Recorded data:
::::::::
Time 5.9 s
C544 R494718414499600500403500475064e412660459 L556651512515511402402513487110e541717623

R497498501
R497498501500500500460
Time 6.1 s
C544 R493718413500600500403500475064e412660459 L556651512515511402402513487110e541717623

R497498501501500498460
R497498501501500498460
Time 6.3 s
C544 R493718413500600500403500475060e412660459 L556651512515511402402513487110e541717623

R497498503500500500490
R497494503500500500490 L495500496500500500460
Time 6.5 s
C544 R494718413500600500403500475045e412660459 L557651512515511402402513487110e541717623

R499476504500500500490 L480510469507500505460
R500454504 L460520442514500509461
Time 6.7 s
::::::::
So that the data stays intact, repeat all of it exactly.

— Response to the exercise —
Time 5.9 s
C544 R494718414499600500403500475064e412660459 L556651512515511402402513487110e541717623

R497498501
R497498501500500500460
Time 6.1 s
C544 R493718413500600500403500475064e412660459 L556651512515511402402513487110e541717623

R497498501501500498460
R497498501501500498460
Time 6.3 s
C544 R493718413500600500403500475060e412660459 L556651512515511402402513487110e541717623

R497498503500500500490
R497494503500500500490 L495500496500500500460
Time 6.5 s
C544 R494718413500600500403500475045e412660459 L557651512515511402402513487110e541717623

R499476504500500500490 L480510469507500505460
R500454504 L460520442514500509461
Time 6.7 s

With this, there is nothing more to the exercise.